He points to March 2020 as a cautionary example. When markets plunged nearly 40% during the early COVID-19 sell-off, panic was widespread. But investors, who remembered historical cycles and kept a rational framework found opportunity amid the chaos. “Fear is contagious — but knowledge is power,” Kaushik writes.

One of his vivid metaphors describes corrections as compressed springs: the deeper the fall (assuming fundamentals remain intact), the stronger the potential rebound.

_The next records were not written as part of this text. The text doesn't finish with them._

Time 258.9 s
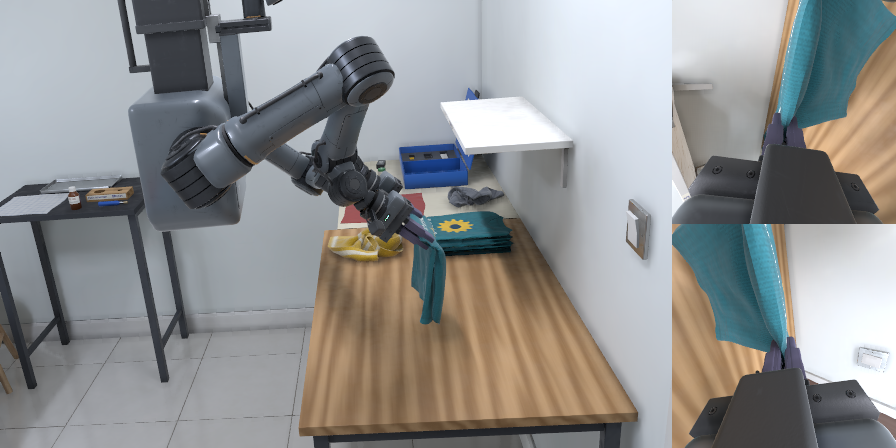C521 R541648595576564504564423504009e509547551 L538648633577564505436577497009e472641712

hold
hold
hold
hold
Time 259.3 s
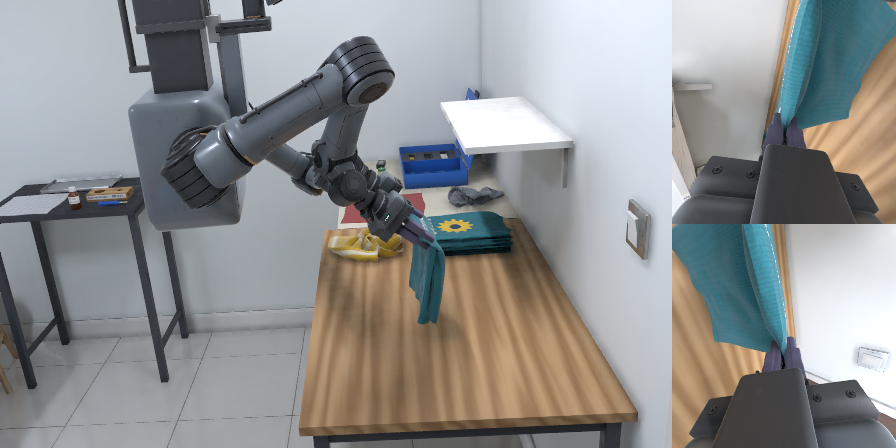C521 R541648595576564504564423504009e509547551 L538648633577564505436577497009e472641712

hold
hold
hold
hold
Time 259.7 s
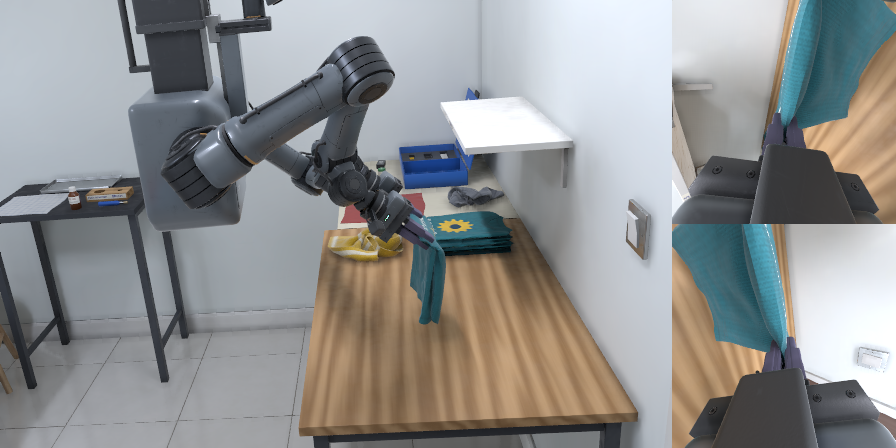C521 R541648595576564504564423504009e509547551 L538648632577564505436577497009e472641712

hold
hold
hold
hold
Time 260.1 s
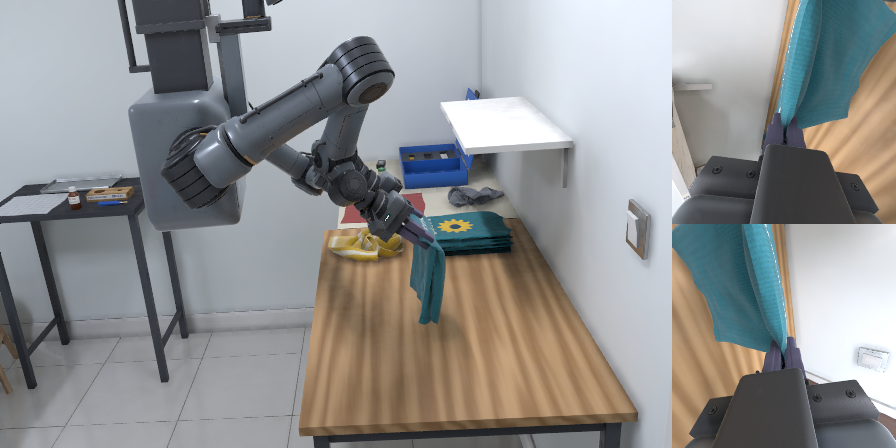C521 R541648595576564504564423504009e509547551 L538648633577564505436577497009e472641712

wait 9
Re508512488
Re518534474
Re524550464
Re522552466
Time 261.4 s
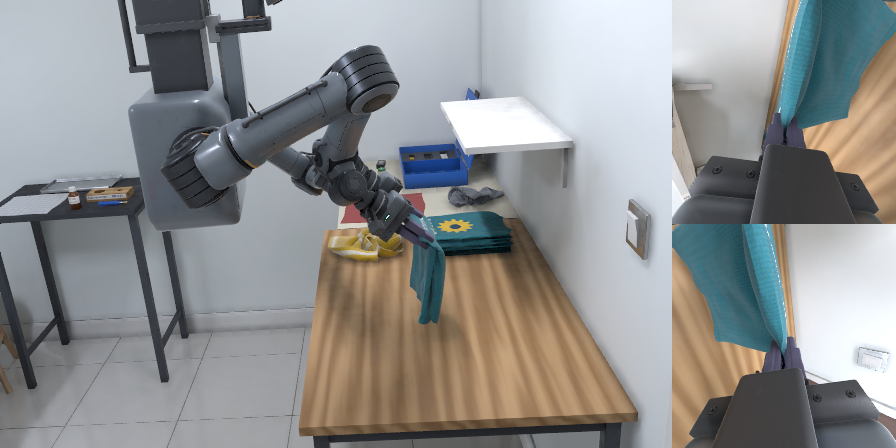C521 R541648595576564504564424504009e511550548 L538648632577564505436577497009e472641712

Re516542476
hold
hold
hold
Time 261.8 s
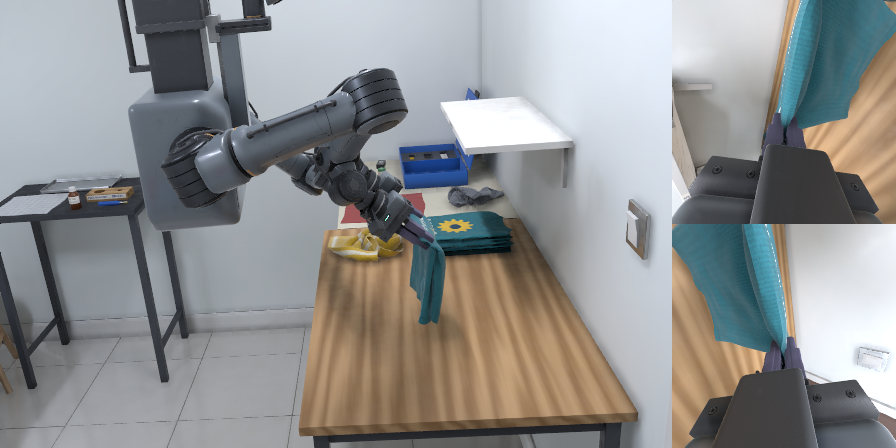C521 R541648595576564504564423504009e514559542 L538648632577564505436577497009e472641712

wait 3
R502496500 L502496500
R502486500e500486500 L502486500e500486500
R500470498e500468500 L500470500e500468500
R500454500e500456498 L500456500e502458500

That view supports a disciplined approach: view drawdowns as stored opportunity rather than just losses.

Kaushik ends with a practical checklist for investors that reads like a short investor manifesto:

  • • Understand psychology — know how emotions shape market moves.
  • • Stay rational when others panic — don’t trade on headlines or herd impulses.
  • • Structure a balanced portfolio — mix equities with income-producing, less volatile assets.
  • • Use historical base rates and fundamentals — set expectations on what markets can sustainably deliver.

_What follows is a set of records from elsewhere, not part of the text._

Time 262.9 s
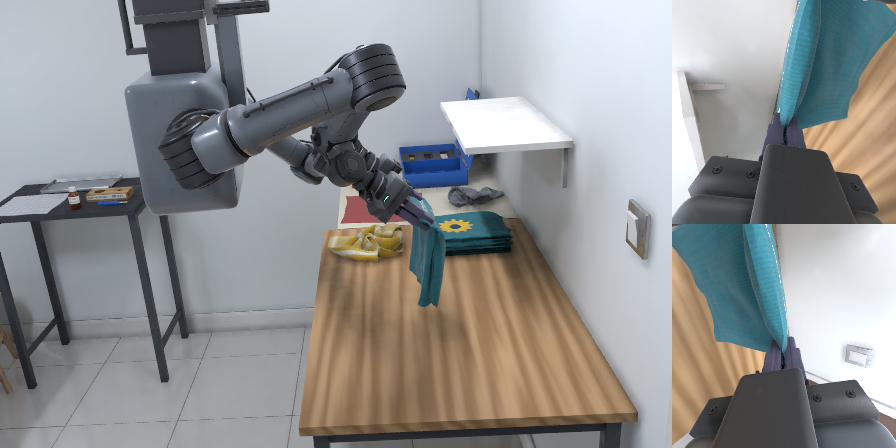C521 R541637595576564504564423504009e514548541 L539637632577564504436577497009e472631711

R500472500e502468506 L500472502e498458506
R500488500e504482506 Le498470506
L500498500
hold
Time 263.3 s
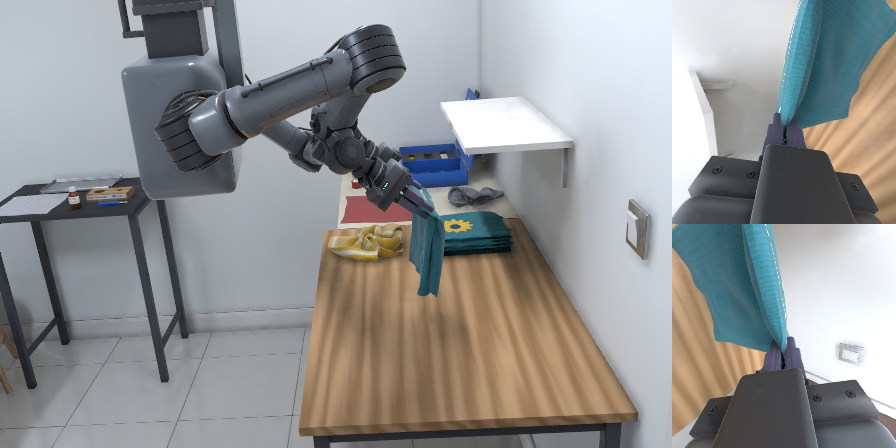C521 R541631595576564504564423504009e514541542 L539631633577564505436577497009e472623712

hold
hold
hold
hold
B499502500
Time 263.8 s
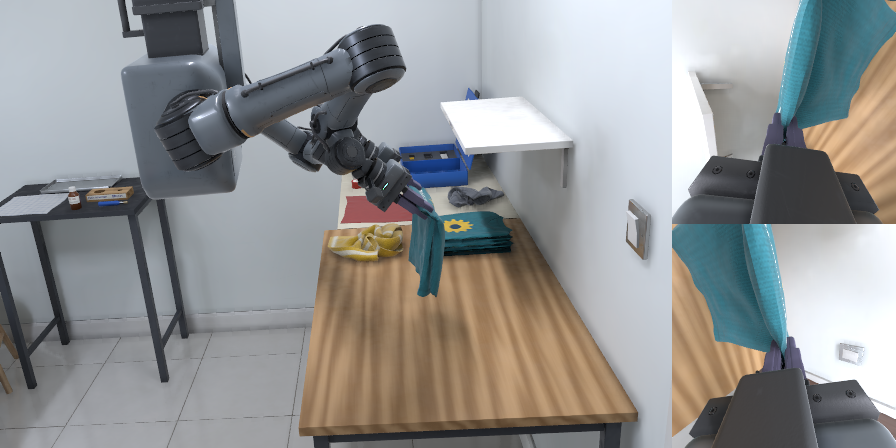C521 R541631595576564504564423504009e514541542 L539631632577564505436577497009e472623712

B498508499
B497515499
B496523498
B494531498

His final admonition is plain and pointed: markets will always fluctuate. “Those who master emotional control, respect history, and plan strategically are the ones who thrive — not the ones chasing headlines or short-term highs,” Kaushik writes. And, in a line both curious and memorable, he closes: “The brownie isn’t for following the crowd — it’s for staying smart when others aren’t. Think independently, act patiently, and let time reward discipline.”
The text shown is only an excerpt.